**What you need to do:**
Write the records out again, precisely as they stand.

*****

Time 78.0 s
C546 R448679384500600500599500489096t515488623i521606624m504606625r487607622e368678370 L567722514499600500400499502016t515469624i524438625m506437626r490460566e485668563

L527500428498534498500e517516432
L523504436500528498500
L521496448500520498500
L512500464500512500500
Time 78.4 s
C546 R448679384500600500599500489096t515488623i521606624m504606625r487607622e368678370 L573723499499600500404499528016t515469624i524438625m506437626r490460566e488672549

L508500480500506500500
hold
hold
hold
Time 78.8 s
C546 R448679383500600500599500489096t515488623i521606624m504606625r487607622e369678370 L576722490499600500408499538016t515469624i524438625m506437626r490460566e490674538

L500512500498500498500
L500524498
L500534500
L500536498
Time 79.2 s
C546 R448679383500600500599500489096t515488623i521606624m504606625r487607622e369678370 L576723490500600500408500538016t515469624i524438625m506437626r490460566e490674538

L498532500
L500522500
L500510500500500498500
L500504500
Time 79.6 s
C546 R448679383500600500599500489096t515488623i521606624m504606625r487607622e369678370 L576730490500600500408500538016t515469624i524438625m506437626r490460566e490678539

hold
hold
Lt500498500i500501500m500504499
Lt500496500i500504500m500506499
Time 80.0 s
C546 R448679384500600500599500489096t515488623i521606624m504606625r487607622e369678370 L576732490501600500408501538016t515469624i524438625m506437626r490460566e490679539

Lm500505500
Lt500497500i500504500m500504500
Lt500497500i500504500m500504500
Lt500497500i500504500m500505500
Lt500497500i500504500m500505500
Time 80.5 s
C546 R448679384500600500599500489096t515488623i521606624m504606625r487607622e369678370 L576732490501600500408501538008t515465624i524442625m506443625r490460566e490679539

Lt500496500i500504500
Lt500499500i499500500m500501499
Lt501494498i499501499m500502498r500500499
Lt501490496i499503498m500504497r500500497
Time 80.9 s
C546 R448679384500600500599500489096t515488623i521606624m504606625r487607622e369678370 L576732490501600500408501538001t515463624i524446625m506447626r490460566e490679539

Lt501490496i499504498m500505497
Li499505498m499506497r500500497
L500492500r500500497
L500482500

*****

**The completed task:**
Time 78.0 s
C546 R448679384500600500599500489096t515488623i521606624m504606625r487607622e368678370 L567722514499600500400499502016t515469624i524438625m506437626r490460566e485668563

L527500428498534498500e517516432
L523504436500528498500
L521496448500520498500
L512500464500512500500
Time 78.4 s
C546 R448679384500600500599500489096t515488623i521606624m504606625r487607622e368678370 L573723499499600500404499528016t515469624i524438625m506437626r490460566e488672549

L508500480500506500500
hold
hold
hold
Time 78.8 s
C546 R448679383500600500599500489096t515488623i521606624m504606625r487607622e369678370 L576722490499600500408499538016t515469624i524438625m506437626r490460566e490674538

L500512500498500498500
L500524498
L500534500
L500536498
Time 79.2 s
C546 R448679383500600500599500489096t515488623i521606624m504606625r487607622e369678370 L576723490500600500408500538016t515469624i524438625m506437626r490460566e490674538

L498532500
L500522500
L500510500500500498500
L500504500
Time 79.6 s
C546 R448679383500600500599500489096t515488623i521606624m504606625r487607622e369678370 L576730490500600500408500538016t515469624i524438625m506437626r490460566e490678539

hold
hold
Lt500498500i500501500m500504499
Lt500496500i500504500m500506499
Time 80.0 s
C546 R448679384500600500599500489096t515488623i521606624m504606625r487607622e369678370 L576732490501600500408501538016t515469624i524438625m506437626r490460566e490679539

Lm500505500
Lt500497500i500504500m500504500
Lt500497500i500504500m500504500
Lt500497500i500504500m500505500
Lt500497500i500504500m500505500
Time 80.5 s
C546 R448679384500600500599500489096t515488623i521606624m504606625r487607622e369678370 L576732490501600500408501538008t515465624i524442625m506443625r490460566e490679539

Lt500496500i500504500
Lt500499500i499500500m500501499
Lt501494498i499501499m500502498r500500499
Lt501490496i499503498m500504497r500500497
Time 80.9 s
C546 R448679384500600500599500489096t515488623i521606624m504606625r487607622e369678370 L576732490501600500408501538001t515463624i524446625m506447626r490460566e490679539

Lt501490496i499504498m500505497
Li499505498m499506497r500500497
L500492500r500500497
L500482500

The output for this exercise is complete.